Find patients in the Intensive Care Unit department

  1. From the ontology canvas, select Entity type overview on the Rooms entity type, then select Expand on the relationship graph tile to open the graph view.
  2. In the Query builder ribbon, select Add filter.
  3. Configure the filter:
    • Entity type: Departments
    • Property: DepartmentName
    • Operator: equals
    • Value: Intensive Care Unit
  4. In the Components pane, check only the following items:
    • Entity types: Departments, Rooms, Patients
    • Relationships: inDepartment, admittedTo
    • Uncheck all other entity types and relationships

    Screenshot showing the Components pane

  5. Select Run query.
  6. The graph now shows only:
    • The Intensive Care Unit department instance
    • Rooms that belong to ICU (inDepartment relationship)
    • Patients admitted to those rooms (admittedTo relationship)
  7. Above the graph visualization, locate the Diagram view mode selector and explore the three result views:
    • Diagram: Interactive graph structure (current view)
    • Card: Property values displayed as cards for each instance
    • Table: Tabular rows and columns format
  8. Switch to Card view to see each patient’s details displayed in individual cards.
    • In Card view, notice the Index by dropdown at the top. This lets you organize the cards by different entity types in your query results.
    • Try selecting Departments or Rooms from the dropdown to see how the data reorganizes around that entity type.

    Screenshot showing Card view with patient details

  9. Switch to Table view to see a spreadsheet-like format of your query results.
  10. Return to Diagram view.
  11. In the ribbon, select Clear query to reset the graph.

Find monitoring equipment for ICU patients

This query demonstrates the Add a node feature, which lets you include additional entity types in your query results.

  1. In the graph view, you should have a cleared query from the previous step.
  2. In the Query canvas, select Add a node.
  3. Select VitalSignEquipment from the list of available entity types. This adds VitalSignEquipment to your query canvas.

    Note: Adding a node only includes that specific entity type in your query. To see how VitalSignEquipment connects to patients, rooms, and departments, you need to select additional components.

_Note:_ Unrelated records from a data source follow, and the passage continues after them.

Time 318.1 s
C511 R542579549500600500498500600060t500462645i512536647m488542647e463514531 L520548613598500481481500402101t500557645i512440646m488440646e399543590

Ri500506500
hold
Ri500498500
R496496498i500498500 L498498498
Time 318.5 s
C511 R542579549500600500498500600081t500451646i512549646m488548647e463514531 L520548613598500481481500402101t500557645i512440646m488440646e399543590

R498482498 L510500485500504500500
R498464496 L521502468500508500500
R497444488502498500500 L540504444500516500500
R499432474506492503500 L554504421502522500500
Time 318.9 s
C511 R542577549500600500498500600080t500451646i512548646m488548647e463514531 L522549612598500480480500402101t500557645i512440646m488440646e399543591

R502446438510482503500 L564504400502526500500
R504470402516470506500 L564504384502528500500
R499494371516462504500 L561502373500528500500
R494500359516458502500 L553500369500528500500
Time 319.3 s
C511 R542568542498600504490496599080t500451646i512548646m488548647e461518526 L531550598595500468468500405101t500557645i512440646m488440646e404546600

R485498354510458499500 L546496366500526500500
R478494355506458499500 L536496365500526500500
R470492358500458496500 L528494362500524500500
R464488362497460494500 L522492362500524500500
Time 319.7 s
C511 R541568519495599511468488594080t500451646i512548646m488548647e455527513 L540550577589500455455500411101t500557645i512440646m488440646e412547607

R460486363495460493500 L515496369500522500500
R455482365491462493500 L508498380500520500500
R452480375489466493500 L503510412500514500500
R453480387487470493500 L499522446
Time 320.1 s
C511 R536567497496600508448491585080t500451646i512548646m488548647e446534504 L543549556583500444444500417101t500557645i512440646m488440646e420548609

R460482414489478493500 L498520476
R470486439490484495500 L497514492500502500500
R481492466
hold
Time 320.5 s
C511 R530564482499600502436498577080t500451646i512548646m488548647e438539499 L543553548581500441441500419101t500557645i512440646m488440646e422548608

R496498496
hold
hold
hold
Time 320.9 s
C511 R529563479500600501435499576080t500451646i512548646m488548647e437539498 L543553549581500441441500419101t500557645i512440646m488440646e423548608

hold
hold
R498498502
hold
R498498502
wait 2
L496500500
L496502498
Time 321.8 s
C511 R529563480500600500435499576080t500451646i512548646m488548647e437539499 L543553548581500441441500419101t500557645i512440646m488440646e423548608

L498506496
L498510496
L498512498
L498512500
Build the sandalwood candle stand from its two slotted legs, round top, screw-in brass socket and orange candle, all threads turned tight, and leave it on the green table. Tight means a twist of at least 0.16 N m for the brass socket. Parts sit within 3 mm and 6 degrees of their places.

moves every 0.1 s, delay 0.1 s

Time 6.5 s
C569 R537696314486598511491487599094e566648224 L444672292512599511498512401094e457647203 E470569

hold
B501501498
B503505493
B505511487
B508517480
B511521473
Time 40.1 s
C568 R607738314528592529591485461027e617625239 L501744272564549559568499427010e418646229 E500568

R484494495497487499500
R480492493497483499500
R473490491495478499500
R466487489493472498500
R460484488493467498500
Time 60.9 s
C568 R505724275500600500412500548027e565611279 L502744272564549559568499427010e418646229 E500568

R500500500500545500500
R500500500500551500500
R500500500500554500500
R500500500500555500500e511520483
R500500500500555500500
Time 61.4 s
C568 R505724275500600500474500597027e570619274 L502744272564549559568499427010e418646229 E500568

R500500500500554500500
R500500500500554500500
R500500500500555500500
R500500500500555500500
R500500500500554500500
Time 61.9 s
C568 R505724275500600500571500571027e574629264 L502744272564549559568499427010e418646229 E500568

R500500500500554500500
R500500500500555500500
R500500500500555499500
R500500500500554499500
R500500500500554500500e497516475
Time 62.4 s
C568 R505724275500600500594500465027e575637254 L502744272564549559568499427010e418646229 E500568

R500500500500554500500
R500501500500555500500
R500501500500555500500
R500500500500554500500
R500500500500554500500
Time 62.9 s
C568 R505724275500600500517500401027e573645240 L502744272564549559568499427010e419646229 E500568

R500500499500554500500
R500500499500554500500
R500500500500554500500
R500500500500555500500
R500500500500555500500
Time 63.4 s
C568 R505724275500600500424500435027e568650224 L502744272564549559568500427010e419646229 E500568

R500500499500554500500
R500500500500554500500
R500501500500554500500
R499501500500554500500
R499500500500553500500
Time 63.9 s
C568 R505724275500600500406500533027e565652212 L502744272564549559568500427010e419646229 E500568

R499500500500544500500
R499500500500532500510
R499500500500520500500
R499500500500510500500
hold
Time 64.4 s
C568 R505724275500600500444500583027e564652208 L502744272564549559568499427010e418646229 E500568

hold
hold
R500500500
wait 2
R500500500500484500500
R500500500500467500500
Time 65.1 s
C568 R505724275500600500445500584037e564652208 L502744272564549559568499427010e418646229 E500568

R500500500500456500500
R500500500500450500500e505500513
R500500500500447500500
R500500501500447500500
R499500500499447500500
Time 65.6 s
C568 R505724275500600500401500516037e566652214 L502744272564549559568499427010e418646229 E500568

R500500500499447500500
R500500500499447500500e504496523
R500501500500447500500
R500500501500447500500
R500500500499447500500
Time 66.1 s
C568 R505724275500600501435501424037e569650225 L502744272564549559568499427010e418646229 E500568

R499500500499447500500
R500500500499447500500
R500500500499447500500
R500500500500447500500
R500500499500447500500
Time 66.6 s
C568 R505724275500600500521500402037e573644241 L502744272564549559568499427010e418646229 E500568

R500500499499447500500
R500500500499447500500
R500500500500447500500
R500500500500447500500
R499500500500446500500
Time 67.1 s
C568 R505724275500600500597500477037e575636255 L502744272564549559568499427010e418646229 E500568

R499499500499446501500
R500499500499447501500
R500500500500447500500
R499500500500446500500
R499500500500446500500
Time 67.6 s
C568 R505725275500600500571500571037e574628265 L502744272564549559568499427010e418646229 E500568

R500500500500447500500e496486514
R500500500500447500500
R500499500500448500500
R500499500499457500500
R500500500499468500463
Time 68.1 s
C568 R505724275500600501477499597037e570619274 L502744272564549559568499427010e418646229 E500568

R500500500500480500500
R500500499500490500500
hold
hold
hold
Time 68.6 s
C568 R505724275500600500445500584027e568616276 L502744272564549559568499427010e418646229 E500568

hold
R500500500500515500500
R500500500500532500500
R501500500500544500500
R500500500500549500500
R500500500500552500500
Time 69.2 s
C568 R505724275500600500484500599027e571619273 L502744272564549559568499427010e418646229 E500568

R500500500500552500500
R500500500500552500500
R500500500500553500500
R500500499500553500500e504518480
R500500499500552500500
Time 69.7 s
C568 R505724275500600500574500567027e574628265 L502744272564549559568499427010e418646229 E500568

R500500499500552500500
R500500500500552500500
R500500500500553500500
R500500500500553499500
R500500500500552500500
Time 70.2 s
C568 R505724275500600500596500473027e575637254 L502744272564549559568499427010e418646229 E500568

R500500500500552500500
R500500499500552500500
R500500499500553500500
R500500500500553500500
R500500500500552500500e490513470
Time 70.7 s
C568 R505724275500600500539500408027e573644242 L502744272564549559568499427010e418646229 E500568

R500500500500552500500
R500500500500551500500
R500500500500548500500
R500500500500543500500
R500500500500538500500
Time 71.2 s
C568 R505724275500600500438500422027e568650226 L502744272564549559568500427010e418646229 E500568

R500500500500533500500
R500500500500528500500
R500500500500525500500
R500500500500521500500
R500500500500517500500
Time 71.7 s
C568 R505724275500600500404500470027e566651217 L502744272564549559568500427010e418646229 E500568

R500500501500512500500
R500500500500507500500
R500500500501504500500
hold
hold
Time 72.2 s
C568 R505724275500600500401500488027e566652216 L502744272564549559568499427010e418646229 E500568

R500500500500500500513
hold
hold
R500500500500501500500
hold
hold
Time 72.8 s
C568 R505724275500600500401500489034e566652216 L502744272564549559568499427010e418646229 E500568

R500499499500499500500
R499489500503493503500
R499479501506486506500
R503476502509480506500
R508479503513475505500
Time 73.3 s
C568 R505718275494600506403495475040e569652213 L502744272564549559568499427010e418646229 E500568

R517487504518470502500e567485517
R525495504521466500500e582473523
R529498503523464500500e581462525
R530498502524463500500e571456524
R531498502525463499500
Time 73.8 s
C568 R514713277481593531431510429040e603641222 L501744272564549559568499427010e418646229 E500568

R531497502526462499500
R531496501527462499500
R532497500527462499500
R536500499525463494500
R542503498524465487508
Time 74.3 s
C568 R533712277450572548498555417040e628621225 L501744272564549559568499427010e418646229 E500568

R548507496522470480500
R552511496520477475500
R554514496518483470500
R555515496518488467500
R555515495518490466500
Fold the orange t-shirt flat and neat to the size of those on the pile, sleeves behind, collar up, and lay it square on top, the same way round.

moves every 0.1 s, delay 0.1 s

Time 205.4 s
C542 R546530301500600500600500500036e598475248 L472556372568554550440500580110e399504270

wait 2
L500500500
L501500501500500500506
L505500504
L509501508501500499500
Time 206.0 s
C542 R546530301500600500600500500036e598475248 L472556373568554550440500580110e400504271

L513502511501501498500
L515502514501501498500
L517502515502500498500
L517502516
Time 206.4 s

  4. Open the Components pane (if not already open). Notice that only VitalSignEquipment is checked under Nodes, and no Edges (relationships) are selected.

  5. In the Components pane, add the other entity types and relationships needed to connect VitalSignEquipment back to departments:
    • Nodes: Select: Departments, Rooms, and Patients (VitalSignEquipment is already checked)
    • Edges: Select: inDepartment, admittedTo, and assignedToPatient
  6. Select Add filter and configure:
    • Entity type: Departments
    • Property: DepartmentName
    • Operator: equals
    • Value: Intensive Care Unit
  7. Select Run query.
  8. The graph now shows the complete chain from ICU department through rooms and patients to their vital sign monitoring equipment.
  9. Select a VitalSignEquipment node to view its properties, including the patient it monitors and when monitoring began.

Clean up resources

If you’re finished exploring Fabric IQ ontologies, you can delete the workspace you created for this exercise.

  1. In the bar on the left, select the icon for your workspace.
  2. In the toolbar, select Workspace settings.
  3. In the General section, select Remove this workspace.
  4. Select Delete to confirm deletion.

Summary

In this exercise, you explored the Lamna Healthcare ontology to understand how bound data populates entity types. You:

  • Examined entity instances in the overview page and instance view
  • Explored time-series data from the eventhouse with date range filtering
  • Visualized multi-hop relationships in the graph (Departments → Rooms → Patients → VitalSignEquipment)
  • Filtered data using the Query builder and Components pane
  • Used the Add a node feature to extend your filtered views

These visualization capabilities let you explore your business data through the lens of the ontology model, following relationships across multiple data sources without writing complex queries.